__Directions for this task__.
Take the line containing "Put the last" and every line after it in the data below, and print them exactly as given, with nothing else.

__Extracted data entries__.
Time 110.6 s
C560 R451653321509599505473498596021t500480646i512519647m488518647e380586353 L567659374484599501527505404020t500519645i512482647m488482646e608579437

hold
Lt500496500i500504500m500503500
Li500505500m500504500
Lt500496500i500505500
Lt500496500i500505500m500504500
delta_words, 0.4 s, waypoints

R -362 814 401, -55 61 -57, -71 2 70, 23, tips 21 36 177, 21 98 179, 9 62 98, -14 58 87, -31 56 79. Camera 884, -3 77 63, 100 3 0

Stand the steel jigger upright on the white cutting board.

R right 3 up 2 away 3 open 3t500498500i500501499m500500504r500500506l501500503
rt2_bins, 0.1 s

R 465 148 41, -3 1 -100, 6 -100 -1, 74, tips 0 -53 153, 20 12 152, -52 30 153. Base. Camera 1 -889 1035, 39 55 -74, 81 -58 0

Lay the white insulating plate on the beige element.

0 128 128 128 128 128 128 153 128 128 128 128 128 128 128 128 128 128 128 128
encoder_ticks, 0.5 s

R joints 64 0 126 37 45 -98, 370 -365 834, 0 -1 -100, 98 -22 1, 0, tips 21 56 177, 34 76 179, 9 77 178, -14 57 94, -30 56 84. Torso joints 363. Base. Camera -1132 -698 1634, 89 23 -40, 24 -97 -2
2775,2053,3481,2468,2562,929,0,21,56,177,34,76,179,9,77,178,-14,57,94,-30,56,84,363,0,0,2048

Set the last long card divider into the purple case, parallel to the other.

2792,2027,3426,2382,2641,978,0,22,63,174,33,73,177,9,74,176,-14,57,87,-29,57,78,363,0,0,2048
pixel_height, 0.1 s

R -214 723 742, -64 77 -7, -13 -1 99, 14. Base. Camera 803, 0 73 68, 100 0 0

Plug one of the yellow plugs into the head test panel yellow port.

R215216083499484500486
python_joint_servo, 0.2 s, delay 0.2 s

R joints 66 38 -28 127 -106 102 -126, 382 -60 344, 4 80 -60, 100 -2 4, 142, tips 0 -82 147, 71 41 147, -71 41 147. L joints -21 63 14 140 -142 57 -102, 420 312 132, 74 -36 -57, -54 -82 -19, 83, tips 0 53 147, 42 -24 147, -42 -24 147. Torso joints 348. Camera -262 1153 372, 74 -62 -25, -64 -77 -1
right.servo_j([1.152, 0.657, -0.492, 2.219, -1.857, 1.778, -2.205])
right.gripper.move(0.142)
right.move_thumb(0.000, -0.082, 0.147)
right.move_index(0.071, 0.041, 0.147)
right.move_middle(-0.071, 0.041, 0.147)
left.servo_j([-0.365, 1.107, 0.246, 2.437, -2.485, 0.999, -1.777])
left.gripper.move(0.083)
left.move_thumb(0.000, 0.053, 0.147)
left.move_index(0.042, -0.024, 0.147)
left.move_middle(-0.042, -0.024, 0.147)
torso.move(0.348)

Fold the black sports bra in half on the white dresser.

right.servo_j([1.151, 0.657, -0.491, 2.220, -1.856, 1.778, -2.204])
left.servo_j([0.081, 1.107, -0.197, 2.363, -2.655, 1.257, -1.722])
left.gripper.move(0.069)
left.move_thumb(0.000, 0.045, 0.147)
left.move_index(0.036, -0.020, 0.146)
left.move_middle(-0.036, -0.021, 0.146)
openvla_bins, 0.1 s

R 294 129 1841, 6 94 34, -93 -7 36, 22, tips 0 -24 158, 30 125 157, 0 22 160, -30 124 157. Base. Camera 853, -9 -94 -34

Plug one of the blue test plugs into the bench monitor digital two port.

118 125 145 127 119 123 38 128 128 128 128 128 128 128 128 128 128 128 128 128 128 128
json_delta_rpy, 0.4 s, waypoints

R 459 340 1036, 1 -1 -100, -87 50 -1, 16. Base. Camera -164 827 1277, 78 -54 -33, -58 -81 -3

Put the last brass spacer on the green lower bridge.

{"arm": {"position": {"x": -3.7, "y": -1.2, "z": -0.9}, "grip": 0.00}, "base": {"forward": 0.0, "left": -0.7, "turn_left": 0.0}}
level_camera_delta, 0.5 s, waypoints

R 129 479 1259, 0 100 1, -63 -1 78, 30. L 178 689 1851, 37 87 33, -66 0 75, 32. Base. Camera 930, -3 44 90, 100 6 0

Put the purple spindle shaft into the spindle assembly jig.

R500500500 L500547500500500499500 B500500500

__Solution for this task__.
Put the last brass spacer on the green lower bridge.

{"arm": {"position": {"x": -3.7, "y": -1.2, "z": -0.9}, "grip": 0.00}, "base": {"forward": 0.0, "left": -0.7, "turn_left": 0.0}}
level_camera_delta, 0.5 s, waypoints

R 129 479 1259, 0 100 1, -63 -1 78, 30. L 178 689 1851, 37 87 33, -66 0 75, 32. Base. Camera 930, -3 44 90, 100 6 0

Put the purple spindle shaft into the spindle assembly jig.

R500500500 L500547500500500499500 B500500500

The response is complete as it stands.